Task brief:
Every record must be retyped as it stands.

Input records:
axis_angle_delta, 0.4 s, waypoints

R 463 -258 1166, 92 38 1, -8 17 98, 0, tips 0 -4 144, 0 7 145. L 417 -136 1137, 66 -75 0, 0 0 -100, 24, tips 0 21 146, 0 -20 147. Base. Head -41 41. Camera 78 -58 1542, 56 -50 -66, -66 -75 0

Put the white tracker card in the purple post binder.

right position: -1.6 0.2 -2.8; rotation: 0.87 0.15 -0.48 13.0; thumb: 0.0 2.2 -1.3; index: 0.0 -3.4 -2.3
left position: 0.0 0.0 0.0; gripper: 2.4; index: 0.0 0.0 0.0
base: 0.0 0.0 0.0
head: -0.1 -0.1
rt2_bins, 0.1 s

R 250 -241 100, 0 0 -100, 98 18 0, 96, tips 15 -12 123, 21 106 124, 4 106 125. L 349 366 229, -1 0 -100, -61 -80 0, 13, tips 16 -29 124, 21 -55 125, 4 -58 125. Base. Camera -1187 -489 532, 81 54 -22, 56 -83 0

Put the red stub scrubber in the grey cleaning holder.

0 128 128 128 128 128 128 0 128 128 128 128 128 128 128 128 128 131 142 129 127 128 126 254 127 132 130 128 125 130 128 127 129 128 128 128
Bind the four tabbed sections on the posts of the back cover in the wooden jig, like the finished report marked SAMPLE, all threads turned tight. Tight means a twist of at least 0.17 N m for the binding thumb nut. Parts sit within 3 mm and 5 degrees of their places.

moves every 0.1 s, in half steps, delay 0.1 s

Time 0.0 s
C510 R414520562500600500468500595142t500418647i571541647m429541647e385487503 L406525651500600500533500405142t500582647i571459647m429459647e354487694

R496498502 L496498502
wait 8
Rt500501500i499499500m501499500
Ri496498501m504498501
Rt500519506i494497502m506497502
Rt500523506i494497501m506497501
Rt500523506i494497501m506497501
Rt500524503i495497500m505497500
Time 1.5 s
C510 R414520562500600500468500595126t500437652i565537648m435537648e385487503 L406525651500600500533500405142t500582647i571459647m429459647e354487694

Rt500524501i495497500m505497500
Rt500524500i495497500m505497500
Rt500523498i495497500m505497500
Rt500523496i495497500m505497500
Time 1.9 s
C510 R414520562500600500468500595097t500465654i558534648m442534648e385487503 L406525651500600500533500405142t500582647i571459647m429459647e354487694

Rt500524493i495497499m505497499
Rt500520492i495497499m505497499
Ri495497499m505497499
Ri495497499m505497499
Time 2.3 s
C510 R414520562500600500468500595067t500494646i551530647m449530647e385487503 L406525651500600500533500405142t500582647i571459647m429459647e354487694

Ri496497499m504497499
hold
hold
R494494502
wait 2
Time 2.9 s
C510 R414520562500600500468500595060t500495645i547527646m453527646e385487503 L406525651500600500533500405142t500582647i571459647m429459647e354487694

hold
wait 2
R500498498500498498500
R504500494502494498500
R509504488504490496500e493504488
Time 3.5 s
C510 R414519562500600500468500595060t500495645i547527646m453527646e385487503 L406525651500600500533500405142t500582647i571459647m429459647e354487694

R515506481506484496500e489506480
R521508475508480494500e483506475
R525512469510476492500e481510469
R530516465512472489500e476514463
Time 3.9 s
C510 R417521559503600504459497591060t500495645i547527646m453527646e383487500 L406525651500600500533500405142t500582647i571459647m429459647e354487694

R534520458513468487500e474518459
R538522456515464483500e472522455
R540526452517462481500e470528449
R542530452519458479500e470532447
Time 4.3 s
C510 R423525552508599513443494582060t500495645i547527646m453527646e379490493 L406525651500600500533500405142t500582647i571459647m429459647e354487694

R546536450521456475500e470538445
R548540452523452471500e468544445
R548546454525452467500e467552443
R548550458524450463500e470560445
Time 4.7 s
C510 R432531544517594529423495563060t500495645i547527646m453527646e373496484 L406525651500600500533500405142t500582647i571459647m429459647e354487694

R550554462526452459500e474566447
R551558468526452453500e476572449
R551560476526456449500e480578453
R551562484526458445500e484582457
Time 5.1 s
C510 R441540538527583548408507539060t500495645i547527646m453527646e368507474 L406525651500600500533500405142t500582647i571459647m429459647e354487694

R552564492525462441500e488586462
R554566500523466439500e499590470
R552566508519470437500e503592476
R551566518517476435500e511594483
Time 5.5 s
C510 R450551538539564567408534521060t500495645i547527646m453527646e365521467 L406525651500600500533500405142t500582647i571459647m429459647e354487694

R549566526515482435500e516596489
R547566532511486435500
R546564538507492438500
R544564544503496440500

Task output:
axis_angle_delta, 0.4 s, waypoints

R 463 -258 1166, 92 38 1, -8 17 98, 0, tips 0 -4 144, 0 7 145. L 417 -136 1137, 66 -75 0, 0 0 -100, 24, tips 0 21 146, 0 -20 147. Base. Head -41 41. Camera 78 -58 1542, 56 -50 -66, -66 -75 0

Put the white tracker card in the purple post binder.

right position: -1.6 0.2 -2.8; rotation: 0.87 0.15 -0.48 13.0; thumb: 0.0 2.2 -1.3; index: 0.0 -3.4 -2.3
left position: 0.0 0.0 0.0; gripper: 2.4; index: 0.0 0.0 0.0
base: 0.0 0.0 0.0
head: -0.1 -0.1
rt2_bins, 0.1 s

R 250 -241 100, 0 0 -100, 98 18 0, 96, tips 15 -12 123, 21 106 124, 4 106 125. L 349 366 229, -1 0 -100, -61 -80 0, 13, tips 16 -29 124, 21 -55 125, 4 -58 125. Base. Camera -1187 -489 532, 81 54 -22, 56 -83 0

Put the red stub scrubber in the grey cleaning holder.

0 128 128 128 128 128 128 0 128 128 128 128 128 128 128 128 128 131 142 129 127 128 126 254 127 132 130 128 125 130 128 127 129 128 128 128
Bind the four tabbed sections on the posts of the back cover in the wooden jig, like the finished report marked SAMPLE, all threads turned tight. Tight means a twist of at least 0.17 N m for the binding thumb nut. Parts sit within 3 mm and 5 degrees of their places.

moves every 0.1 s, in half steps, delay 0.1 s

Time 0.0 s
C510 R414520562500600500468500595142t500418647i571541647m429541647e385487503 L406525651500600500533500405142t500582647i571459647m429459647e354487694

R496498502 L496498502
wait 8
Rt500501500i499499500m501499500
Ri496498501m504498501
Rt500519506i494497502m506497502
Rt500523506i494497501m506497501
Rt500523506i494497501m506497501
Rt500524503i495497500m505497500
Time 1.5 s
C510 R414520562500600500468500595126t500437652i565537648m435537648e385487503 L406525651500600500533500405142t500582647i571459647m429459647e354487694

Rt500524501i495497500m505497500
Rt500524500i495497500m505497500
Rt500523498i495497500m505497500
Rt500523496i495497500m505497500
Time 1.9 s
C510 R414520562500600500468500595097t500465654i558534648m442534648e385487503 L406525651500600500533500405142t500582647i571459647m429459647e354487694

Rt500524493i495497499m505497499
Rt500520492i495497499m505497499
Ri495497499m505497499
Ri495497499m505497499
Time 2.3 s
C510 R414520562500600500468500595067t500494646i551530647m449530647e385487503 L406525651500600500533500405142t500582647i571459647m429459647e354487694

Ri496497499m504497499
hold
hold
R494494502
wait 2
Time 2.9 s
C510 R414520562500600500468500595060t500495645i547527646m453527646e385487503 L406525651500600500533500405142t500582647i571459647m429459647e354487694

hold
wait 2
R500498498500498498500
R504500494502494498500
R509504488504490496500e493504488
Time 3.5 s
C510 R414519562500600500468500595060t500495645i547527646m453527646e385487503 L406525651500600500533500405142t500582647i571459647m429459647e354487694

R515506481506484496500e489506480
R521508475508480494500e483506475
R525512469510476492500e481510469
R530516465512472489500e476514463
Time 3.9 s
C510 R417521559503600504459497591060t500495645i547527646m453527646e383487500 L406525651500600500533500405142t500582647i571459647m429459647e354487694

R534520458513468487500e474518459
R538522456515464483500e472522455
R540526452517462481500e470528449
R542530452519458479500e470532447
Time 4.3 s
C510 R423525552508599513443494582060t500495645i547527646m453527646e379490493 L406525651500600500533500405142t500582647i571459647m429459647e354487694

R546536450521456475500e470538445
R548540452523452471500e468544445
R548546454525452467500e467552443
R548550458524450463500e470560445
Time 4.7 s
C510 R432531544517594529423495563060t500495645i547527646m453527646e373496484 L406525651500600500533500405142t500582647i571459647m429459647e354487694

R550554462526452459500e474566447
R551558468526452453500e476572449
R551560476526456449500e480578453
R551562484526458445500e484582457
Time 5.1 s
C510 R441540538527583548408507539060t500495645i547527646m453527646e368507474 L406525651500600500533500405142t500582647i571459647m429459647e354487694

R552564492525462441500e488586462
R554566500523466439500e499590470
R552566508519470437500e503592476
R551566518517476435500e511594483
Time 5.5 s
C510 R450551538539564567408534521060t500495645i547527646m453527646e365521467 L406525651500600500533500405142t500582647i571459647m429459647e354487694

R549566526515482435500e516596489
R547566532511486435500
R546564538507492438500
R544564544503496440500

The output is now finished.